[TeMPOraL]

A popup (probably what used to be cookie warning) on Medium says:

> Medium uses browser cookies to give you the best possible experience. To make Medium work, we log user data and share it with processors. To use Medium, you must agree to our Privacy Policy.

I must agree to logging user data and sharing it with processors?

EDIT: come to think of it, it might be a new, GDPR-specific, dark pattern. I can use the site without clicking "I agree", and the existence of that button sort of implies the consent is not assumed. The wording of the message ("you must agree") is just trying to bait consent.

EDIT2: I just read[0] that biggest sites in my country are treating closing the GDPR popup as giving consent to everything. This definitely does not sound as explicit, informed consent. I sincerely hope it'll land them in a world of hurt.

--

[0] - (PL link) https://zaufanatrzeciastrona.pl/post/klikasz-x-w-komunikacie...

[krageon]

The most hilarious part of that is that you really don't need to. I've added a blacklist for everything (first party JS, styling, images) on medium.com and everything continues to work just fine. I don't remember specifically why I did that, but it's probably a dark pattern (such as a modal that pops up after one paragraph of reading) that annoyed me in the past.

[pferde]

Hm, they must have changed how the site works. A while ago, I decided to simply skip any medium.com link posted to HN, because a) it was a crap experience reading on mobile, b) it was a crap experience reading with javascript disabled and c) with javascript enabled, the site was too annoying

[krageon]

When I say "it works fine" I mean "the text is on the page and in a reasonable font". There is a huge amount of wasted space in terms of crap content (banners, etc - all mangled because there is no JS) there, which would be annoying on mobile. This experience (in my mind) competes with websites that will not show the content at all without JS, which is not a high bar.

[jannes]

Some complaints have been filed against Google and Facebook for this practice today:

http://www.bbc.com/news/technology-44252327

[Vinnl]

"Processors" need theoretically not be advertising/tracking networks, but could also e.g. be payment processors. That is something that I could imagine classifies as necessary.

[chopin]

Consent must be given for a specific purpose. It is debatable whether a generic "we need to share your data with our processors" is sufficient. I doubt it.

[Vinnl]

Yeah, I guess if it were a payment processor or something like that, consent would not even be necessary - so if they're asking for consent, it's probably for something else, in which case the generic message might well be insufficient.

[inopinatus]

Isn't that the quid pro quo, though? I don't feel obliged to accept their shitty privacy policy, and in return they are not obliged to serve me their often equally shitty content.

[merijnv]

> I don't feel obliged to accept their shitty privacy policy, and in return they are not obliged to serve me their often equally shitty content.

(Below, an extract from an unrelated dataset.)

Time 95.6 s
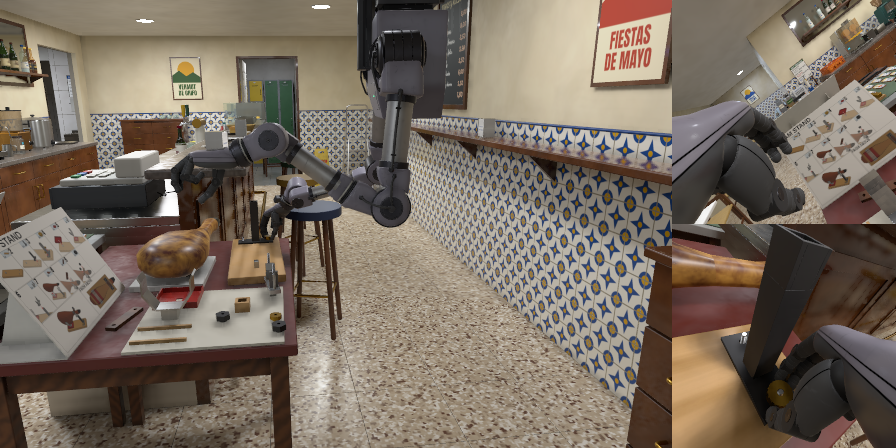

Yes and no. Yes, in the sense that you can argue that. No, in the sense that the GDPR just says "no, you cannot ask people to pay with personal information". So either they must show me the article even if I opt-out of giving my information. Or they must make reading their article conditional upon something else (say, paying them). They CANNOT make it conditional upon my consent to use my personal data, because that's just coercing me into clicking "yes", which is exactly what GDPR is supposed to curb.

[TeMPOraL]

Trading nonessential data sharing for ability to use a service is forbidden under GDPR. I'd be fine with them geoblocking me, but the way it is now, this popup sounds not compliant, and also manipulative.

[sakarisson]

I don't agree. What's the next step? Will they ban me? Is it my responsibility to reach out to them and tell them I disagree? Or am I just expected to never go to Medium again?

[krageon]

To be GDPR compliant, everything needs to be opt-in (except for the stuff that is critical to functionality). If you refuse to answer their questions, they need to assume that means "no". From this you can see that it's not your responsibility to tell them anything and you can still use their website just fine.

[isostatic]

Nope, the site works fine if you disable cookies. Once Facebook and Google fail I'm sure they'll be next.

[TeMPOraL]

I didn't click "I Agree" anyway. If they processed the data, I guess they're in violation now.

That said, it's not the first time I've seen something like that this week. I wonder if some companies aren't simply testing if they can get away with it.

[isostatic]

Yes, they say

To make Medium work, we log user data and share it with processors. To use Medium, you must agree to our Privacy Policy, including cookie policy.

However it seems to work just fine without cookies - when I load the site in lynx, and reject all cookies, it loads just fine.